The adjusted test parameters are the incoming flow velocity, the compensation time before starting the experiments and the angle of attack of the measurement object. In order to achieve a near thermodynamic steady state the mean flow velocity is set to 49 $\mathrm{m}{\mathrm{s}}^{-1}$ and the measurement starts after a compensation time of 10 $\min$. The measurement with a transient input signal is conducted for a flow velocity of 74 $\mathrm{m}{\mathrm{s}}^{-1}$, the measurement starts directly after the wind tunnel start-up phase. The flow velocities result in the Reynolds numbers $Re=2·{10}^6$ and $Re=3·{10}^6$, respectively, and emulate realistic flow velocities for rotor blades of wind turbines [27]. With respect to the defined flow velocities, the angle of attack is set to $AoA={14}^{\circ }$ for both experiments, which leads to the existence of laminar, turbulent and separated boundary layer flow regions. Note that the maximum flow velocity of 74 $\mathrm{m}{\mathrm{s}}^{-1}$ leads to a Mach number of about 0.22. Considering the chosen angle of attack, as well as the resulting surface pressure gradient, weak compressibility effects of the flow are possible, but have only a negligible influence on the evaluated boundary layer properties.

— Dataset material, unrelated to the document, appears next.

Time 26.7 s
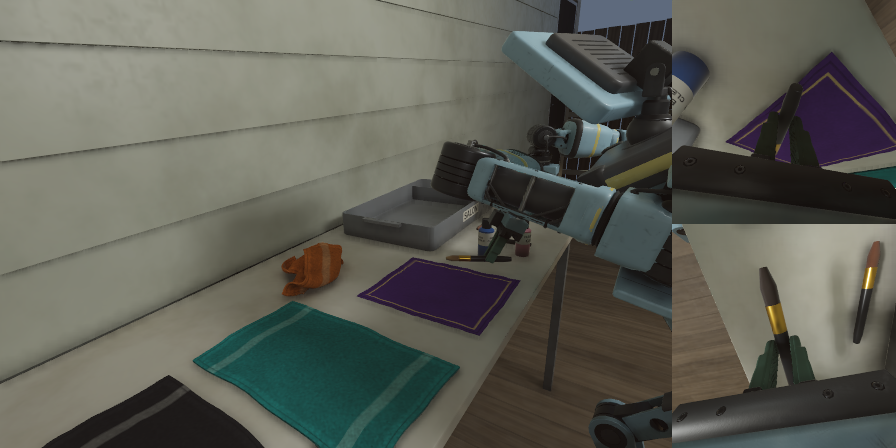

Figure 5 shows the averaged profile temperature of the surface over the measurement time for both measurement conditions. Aside from the large scale behaviour depending on the flow velocity, small-scale oscillations are visible.

For $Re=2·{10}^6$, the wind tunnel heating rate is about 0.01 $\mathrm{K}/{\min }^{-1}$, which leads to a low thermal contrast and short compensation time to achieve the desired near-thermodynamic steady state of the measurement object. For a $Re=3·{10}^6$, a transient input signal is realised by a fluid temperature ramp with a heating rate of about 0.1 $\mathrm{K}{\min }^{-1}$.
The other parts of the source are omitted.